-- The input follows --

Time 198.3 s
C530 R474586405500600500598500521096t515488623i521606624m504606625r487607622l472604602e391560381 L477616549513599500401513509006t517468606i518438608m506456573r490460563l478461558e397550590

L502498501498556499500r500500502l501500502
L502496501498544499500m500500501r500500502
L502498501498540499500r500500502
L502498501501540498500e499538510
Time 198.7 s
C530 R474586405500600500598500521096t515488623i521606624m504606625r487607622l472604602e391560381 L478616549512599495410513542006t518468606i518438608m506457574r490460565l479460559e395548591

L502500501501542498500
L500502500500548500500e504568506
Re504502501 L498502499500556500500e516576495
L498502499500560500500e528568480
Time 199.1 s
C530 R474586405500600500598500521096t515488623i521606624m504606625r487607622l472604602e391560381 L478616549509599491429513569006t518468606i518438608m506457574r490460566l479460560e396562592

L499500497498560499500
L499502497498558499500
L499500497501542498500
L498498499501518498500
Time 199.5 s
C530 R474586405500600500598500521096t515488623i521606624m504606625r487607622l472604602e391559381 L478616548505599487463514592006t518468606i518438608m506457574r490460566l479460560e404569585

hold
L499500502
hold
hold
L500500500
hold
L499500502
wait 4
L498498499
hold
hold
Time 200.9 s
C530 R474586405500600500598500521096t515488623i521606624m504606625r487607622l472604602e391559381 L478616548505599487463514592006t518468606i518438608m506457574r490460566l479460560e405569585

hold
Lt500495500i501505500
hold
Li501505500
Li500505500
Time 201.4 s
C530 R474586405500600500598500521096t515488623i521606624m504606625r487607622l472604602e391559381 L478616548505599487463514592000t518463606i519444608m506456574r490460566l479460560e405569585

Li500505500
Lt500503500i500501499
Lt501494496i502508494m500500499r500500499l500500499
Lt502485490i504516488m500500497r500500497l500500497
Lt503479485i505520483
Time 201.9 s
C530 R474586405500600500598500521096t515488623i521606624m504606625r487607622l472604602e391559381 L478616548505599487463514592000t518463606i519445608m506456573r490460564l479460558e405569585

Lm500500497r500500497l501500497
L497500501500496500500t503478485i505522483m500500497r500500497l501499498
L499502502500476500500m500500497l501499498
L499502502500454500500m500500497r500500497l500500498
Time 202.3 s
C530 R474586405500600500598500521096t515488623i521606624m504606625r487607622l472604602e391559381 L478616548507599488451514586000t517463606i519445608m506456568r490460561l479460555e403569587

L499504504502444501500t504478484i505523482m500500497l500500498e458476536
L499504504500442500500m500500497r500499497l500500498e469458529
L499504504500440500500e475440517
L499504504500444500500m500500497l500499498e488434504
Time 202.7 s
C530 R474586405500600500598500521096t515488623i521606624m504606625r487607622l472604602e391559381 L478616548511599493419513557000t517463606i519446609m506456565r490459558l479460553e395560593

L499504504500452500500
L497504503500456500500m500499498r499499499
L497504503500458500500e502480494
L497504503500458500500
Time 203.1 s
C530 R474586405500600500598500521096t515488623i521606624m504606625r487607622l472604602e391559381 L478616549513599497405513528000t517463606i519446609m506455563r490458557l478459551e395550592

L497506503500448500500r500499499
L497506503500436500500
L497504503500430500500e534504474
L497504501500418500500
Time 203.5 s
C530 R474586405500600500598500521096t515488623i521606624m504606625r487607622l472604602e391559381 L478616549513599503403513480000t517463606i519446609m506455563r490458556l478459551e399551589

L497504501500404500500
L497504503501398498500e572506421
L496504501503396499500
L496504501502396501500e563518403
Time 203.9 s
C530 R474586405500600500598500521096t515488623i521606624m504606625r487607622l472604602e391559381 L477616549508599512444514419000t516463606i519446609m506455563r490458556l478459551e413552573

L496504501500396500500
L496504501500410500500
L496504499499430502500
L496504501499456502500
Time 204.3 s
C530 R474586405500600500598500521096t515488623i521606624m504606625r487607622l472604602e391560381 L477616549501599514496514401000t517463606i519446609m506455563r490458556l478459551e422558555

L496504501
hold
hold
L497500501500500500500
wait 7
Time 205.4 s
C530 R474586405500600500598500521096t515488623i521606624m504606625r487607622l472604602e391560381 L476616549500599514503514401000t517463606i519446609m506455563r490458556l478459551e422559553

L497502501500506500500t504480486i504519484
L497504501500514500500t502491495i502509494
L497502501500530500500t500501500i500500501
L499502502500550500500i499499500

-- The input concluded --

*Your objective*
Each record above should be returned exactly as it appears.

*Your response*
Time 198.3 s
C530 R474586405500600500598500521096t515488623i521606624m504606625r487607622l472604602e391560381 L477616549513599500401513509006t517468606i518438608m506456573r490460563l478461558e397550590

L502498501498556499500r500500502l501500502
L502496501498544499500m500500501r500500502
L502498501498540499500r500500502
L502498501501540498500e499538510
Time 198.7 s
C530 R474586405500600500598500521096t515488623i521606624m504606625r487607622l472604602e391560381 L478616549512599495410513542006t518468606i518438608m506457574r490460565l479460559e395548591

L502500501501542498500
L500502500500548500500e504568506
Re504502501 L498502499500556500500e516576495
L498502499500560500500e528568480
Time 199.1 s
C530 R474586405500600500598500521096t515488623i521606624m504606625r487607622l472604602e391560381 L478616549509599491429513569006t518468606i518438608m506457574r490460566l479460560e396562592

L499500497498560499500
L499502497498558499500
L499500497501542498500
L498498499501518498500
Time 199.5 s
C530 R474586405500600500598500521096t515488623i521606624m504606625r487607622l472604602e391559381 L478616548505599487463514592006t518468606i518438608m506457574r490460566l479460560e404569585

hold
L499500502
hold
hold
L500500500
hold
L499500502
wait 4
L498498499
hold
hold
Time 200.9 s
C530 R474586405500600500598500521096t515488623i521606624m504606625r487607622l472604602e391559381 L478616548505599487463514592006t518468606i518438608m506457574r490460566l479460560e405569585

hold
Lt500495500i501505500
hold
Li501505500
Li500505500
Time 201.4 s
C530 R474586405500600500598500521096t515488623i521606624m504606625r487607622l472604602e391559381 L478616548505599487463514592000t518463606i519444608m506456574r490460566l479460560e405569585

Li500505500
Lt500503500i500501499
Lt501494496i502508494m500500499r500500499l500500499
Lt502485490i504516488m500500497r500500497l500500497
Lt503479485i505520483
Time 201.9 s
C530 R474586405500600500598500521096t515488623i521606624m504606625r487607622l472604602e391559381 L478616548505599487463514592000t518463606i519445608m506456573r490460564l479460558e405569585

Lm500500497r500500497l501500497
L497500501500496500500t503478485i505522483m500500497r500500497l501499498
L499502502500476500500m500500497l501499498
L499502502500454500500m500500497r500500497l500500498
Time 202.3 s
C530 R474586405500600500598500521096t515488623i521606624m504606625r487607622l472604602e391559381 L478616548507599488451514586000t517463606i519445608m506456568r490460561l479460555e403569587

L499504504502444501500t504478484i505523482m500500497l500500498e458476536
L499504504500442500500m500500497r500499497l500500498e469458529
L499504504500440500500e475440517
L499504504500444500500m500500497l500499498e488434504
Time 202.7 s
C530 R474586405500600500598500521096t515488623i521606624m504606625r487607622l472604602e391559381 L478616548511599493419513557000t517463606i519446609m506456565r490459558l479460553e395560593

L499504504500452500500
L497504503500456500500m500499498r499499499
L497504503500458500500e502480494
L497504503500458500500
Time 203.1 s
C530 R474586405500600500598500521096t515488623i521606624m504606625r487607622l472604602e391559381 L478616549513599497405513528000t517463606i519446609m506455563r490458557l478459551e395550592

L497506503500448500500r500499499
L497506503500436500500
L497504503500430500500e534504474
L497504501500418500500
Time 203.5 s
C530 R474586405500600500598500521096t515488623i521606624m504606625r487607622l472604602e391559381 L478616549513599503403513480000t517463606i519446609m506455563r490458556l478459551e399551589

L497504501500404500500
L497504503501398498500e572506421
L496504501503396499500
L496504501502396501500e563518403
Time 203.9 s
C530 R474586405500600500598500521096t515488623i521606624m504606625r487607622l472604602e391559381 L477616549508599512444514419000t516463606i519446609m506455563r490458556l478459551e413552573

L496504501500396500500
L496504501500410500500
L496504499499430502500
L496504501499456502500
Time 204.3 s
C530 R474586405500600500598500521096t515488623i521606624m504606625r487607622l472604602e391560381 L477616549501599514496514401000t517463606i519446609m506455563r490458556l478459551e422558555

L496504501
hold
hold
L497500501500500500500
wait 7
Time 205.4 s
C530 R474586405500600500598500521096t515488623i521606624m504606625r487607622l472604602e391560381 L476616549500599514503514401000t517463606i519446609m506455563r490458556l478459551e422559553

L497502501500506500500t504480486i504519484
L497504501500514500500t502491495i502509494
L497502501500530500500t500501500i500500501
L499502502500550500500i499499500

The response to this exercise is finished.